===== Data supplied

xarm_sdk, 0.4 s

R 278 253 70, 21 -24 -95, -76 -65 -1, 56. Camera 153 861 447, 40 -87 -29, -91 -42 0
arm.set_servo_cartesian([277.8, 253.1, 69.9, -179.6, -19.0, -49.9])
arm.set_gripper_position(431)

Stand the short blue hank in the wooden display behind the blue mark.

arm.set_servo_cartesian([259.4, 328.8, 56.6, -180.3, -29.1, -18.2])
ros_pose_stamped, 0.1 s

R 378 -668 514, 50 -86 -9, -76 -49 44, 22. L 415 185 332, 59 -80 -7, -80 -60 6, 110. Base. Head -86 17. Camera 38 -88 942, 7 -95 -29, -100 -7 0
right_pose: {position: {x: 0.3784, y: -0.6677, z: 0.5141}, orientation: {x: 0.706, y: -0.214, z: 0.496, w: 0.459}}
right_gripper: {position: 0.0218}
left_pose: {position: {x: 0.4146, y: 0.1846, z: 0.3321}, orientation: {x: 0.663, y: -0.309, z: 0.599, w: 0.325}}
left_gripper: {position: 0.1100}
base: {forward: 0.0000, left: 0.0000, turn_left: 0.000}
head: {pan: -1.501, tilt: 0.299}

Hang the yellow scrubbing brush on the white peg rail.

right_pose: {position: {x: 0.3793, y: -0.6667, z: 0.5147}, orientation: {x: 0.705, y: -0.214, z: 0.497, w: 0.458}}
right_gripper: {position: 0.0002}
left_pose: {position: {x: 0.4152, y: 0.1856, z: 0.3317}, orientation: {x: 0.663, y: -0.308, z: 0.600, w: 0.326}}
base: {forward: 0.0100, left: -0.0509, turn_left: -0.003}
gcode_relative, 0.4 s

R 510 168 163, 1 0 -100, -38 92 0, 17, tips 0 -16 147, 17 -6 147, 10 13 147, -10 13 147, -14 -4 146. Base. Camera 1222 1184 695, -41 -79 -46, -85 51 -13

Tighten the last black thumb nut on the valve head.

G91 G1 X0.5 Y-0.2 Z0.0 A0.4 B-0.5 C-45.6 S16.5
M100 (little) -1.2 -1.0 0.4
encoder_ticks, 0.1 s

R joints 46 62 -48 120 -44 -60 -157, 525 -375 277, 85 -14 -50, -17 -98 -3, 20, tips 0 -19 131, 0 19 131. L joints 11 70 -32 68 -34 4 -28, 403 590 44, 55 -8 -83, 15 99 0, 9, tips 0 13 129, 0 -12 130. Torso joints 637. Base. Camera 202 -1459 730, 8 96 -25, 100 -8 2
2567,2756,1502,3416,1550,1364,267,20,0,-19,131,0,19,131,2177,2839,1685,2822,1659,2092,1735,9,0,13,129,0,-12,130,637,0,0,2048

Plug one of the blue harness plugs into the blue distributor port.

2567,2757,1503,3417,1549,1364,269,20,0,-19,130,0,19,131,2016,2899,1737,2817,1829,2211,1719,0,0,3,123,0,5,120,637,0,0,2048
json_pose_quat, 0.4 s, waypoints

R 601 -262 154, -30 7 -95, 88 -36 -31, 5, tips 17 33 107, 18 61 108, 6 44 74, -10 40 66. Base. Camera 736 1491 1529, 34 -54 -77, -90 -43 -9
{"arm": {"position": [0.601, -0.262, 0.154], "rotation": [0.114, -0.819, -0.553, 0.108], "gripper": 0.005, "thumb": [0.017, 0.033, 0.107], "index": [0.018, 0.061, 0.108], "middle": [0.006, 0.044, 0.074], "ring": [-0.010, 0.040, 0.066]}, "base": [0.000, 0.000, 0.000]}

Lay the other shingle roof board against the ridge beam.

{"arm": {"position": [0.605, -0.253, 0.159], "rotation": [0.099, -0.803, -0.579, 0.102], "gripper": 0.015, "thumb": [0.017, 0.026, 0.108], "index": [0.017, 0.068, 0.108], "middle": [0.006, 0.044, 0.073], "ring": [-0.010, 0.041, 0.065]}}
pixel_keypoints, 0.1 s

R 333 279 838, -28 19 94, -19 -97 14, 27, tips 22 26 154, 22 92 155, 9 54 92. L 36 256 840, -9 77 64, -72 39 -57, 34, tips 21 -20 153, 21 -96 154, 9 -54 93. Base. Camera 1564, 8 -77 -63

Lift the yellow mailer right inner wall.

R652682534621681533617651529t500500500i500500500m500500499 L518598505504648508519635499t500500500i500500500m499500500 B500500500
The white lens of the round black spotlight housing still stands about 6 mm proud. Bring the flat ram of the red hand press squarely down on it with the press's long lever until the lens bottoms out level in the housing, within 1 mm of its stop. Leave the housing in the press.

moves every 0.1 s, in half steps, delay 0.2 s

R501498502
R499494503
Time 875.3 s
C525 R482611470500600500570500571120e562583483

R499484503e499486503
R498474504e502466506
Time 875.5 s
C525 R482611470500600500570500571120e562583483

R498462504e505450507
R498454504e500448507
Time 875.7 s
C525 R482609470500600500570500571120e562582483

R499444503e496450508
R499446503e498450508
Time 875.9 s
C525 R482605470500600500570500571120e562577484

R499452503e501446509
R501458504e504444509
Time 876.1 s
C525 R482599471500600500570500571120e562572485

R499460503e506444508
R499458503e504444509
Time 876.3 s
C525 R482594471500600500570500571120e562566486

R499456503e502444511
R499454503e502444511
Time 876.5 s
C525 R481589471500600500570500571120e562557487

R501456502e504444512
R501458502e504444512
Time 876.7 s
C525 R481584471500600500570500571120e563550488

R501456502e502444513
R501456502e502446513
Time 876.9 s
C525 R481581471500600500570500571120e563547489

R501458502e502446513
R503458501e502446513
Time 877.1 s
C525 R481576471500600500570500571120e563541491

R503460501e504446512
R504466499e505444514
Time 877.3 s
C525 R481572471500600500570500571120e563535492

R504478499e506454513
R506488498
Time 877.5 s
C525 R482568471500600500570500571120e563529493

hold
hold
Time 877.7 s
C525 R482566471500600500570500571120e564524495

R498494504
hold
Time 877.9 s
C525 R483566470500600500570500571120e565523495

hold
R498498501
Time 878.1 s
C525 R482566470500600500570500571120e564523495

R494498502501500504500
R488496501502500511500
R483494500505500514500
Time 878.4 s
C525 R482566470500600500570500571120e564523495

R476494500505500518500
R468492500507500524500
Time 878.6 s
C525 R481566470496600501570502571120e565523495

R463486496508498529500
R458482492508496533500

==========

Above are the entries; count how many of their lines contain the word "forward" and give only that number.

2